Das Superpaper 33
Edited by Caleb Kelly
pub.November 2014
Materials
In the mid-1980s I vividly recall teaching myself Atari Basic from a fat manual. I wrote exceptionally basic code for my Atari 800XL, code that miraculously produced large pixels that moved across a screen, controlled by my joystick. These brightly coloured squares appeared, quite bizarrely, on the family TV set, and I was proud and excited that I could create this very simple ‘painting’ program.
The possibility of writing a simple program that was not all that far from more professional programming is very different to our present day situation. I cannot teach myself in a short time how to make a useful painting program, and why would I when we have very powerful applications available to us? In the ’00s we got used to having applications such as Photoshop, Pro Tools or After Effects do the work for us and most of us have no real sense how they do this work – I have absolutely no idea of what is behind the interface of these applications.

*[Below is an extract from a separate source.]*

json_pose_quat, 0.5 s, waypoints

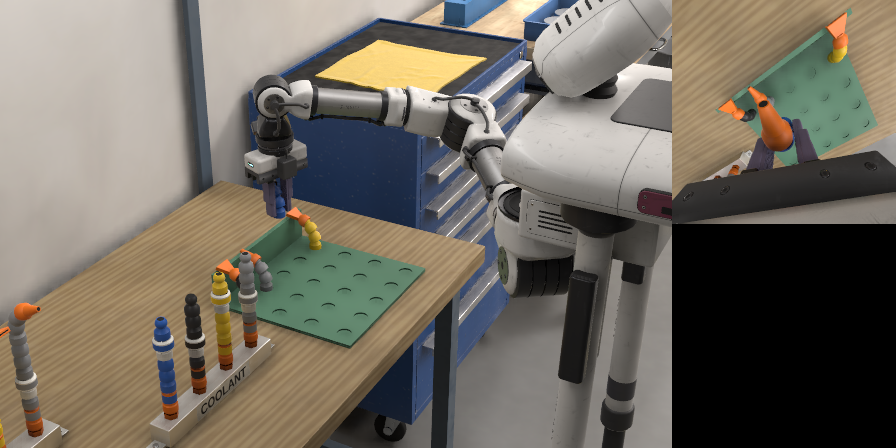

In recent years there has been a tangible shift back to making simple electronics and writing code, and with it a return to handmade electronics. There is an abundance of hardware and software available that helps us to build electronics and code; from Arduino to littleBits, MaKey MaKey to Ototo, Scratch to Python. Even the kids are getting into it, shoved along by the adored and addictive Minecraft game. The maker movement is swiftly gaining momentum, opening spaces for people to meet and learn to hack, make, share and hang out in tool sheds and around tables filled with electronics components. Recently I heard about a board game scene in Sydney where people not only design games, they laser cut the board game’s elements! This hands-on turn is pushing a return to material thinking after a decade of blankly staring at screens.
My specific area of research interest has, for a long time (20 odd years), been sound. Sound is not often thought of as material; it is after all created by wave-making events. Yet we often have a physical response to sound; we can feel it if it hits us hard enough. Recently, at the faculty formally known as COFA, two very physical sound events occurred within the Liquid Architecture 2014 festival. The first was the installation Bunghole, erected by Eric Demetriou. The work is an installation in which metal drums implode, producing a loud short sharp bang. The sound hits the audience and yet it is produced by the inward crumpling of the drums. This explosion/implosion has a strange effect on the mind and body, which expects such a sound to have an outward result. The second physical sound occurrence was produced by Hard Hat, the band of Peter Blamey and Kusum Normoyle (both represented in this issue of Das Superpaper). Hard Hat utilised two mighty guitar amps and the courtyard PA to produce a violent and physical noise that could be heard blocks away. As is always the case, some of the audience protected their hearing from the outburst by plugging their ears, yet there was nothing we could do to plug our bodies from the palpable sound waves massaging our inner organs.
In this issue of Das Superpaper the authors have approached the theme of materials through an array of practices including art, media, music and text. The issues draws together a series of dialogues and conversations, short articles and page works that engage materials in a discourse that is multitudinous and far reaching. Most hail from Sydney and many are associated with the UNSW-based research group Sound and Materials. The group is focused on making and thinking about sound as a material component of arts practice. For the most part these researchers are producing sound not from within a ‘digital studio’ but rather through physical and material means.